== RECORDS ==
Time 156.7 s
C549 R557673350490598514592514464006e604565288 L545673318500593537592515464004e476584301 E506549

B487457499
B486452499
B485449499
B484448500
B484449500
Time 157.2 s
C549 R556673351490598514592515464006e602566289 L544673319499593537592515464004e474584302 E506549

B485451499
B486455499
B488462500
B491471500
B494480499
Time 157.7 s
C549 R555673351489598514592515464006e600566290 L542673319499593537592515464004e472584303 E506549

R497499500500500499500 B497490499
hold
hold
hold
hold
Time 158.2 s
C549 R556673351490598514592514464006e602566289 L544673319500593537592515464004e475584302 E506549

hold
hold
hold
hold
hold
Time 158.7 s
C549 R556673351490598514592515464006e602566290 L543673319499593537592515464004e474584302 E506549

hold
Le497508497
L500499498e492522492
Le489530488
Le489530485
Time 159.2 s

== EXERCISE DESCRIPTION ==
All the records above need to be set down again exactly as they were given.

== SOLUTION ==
Time 156.7 s
C549 R557673350490598514592514464006e604565288 L545673318500593537592515464004e476584301 E506549

B487457499
B486452499
B485449499
B484448500
B484449500
Time 157.2 s
C549 R556673351490598514592515464006e602566289 L544673319499593537592515464004e474584302 E506549

B485451499
B486455499
B488462500
B491471500
B494480499
Time 157.7 s
C549 R555673351489598514592515464006e600566290 L542673319499593537592515464004e472584303 E506549

R497499500500500499500 B497490499
hold
hold
hold
hold
Time 158.2 s
C549 R556673351490598514592514464006e602566289 L544673319500593537592515464004e475584302 E506549

hold
hold
hold
hold
hold
Time 158.7 s
C549 R556673351490598514592515464006e602566290 L543673319499593537592515464004e474584302 E506549

hold
Le497508497
L500499498e492522492
Le489530488
Le489530485
Time 159.2 s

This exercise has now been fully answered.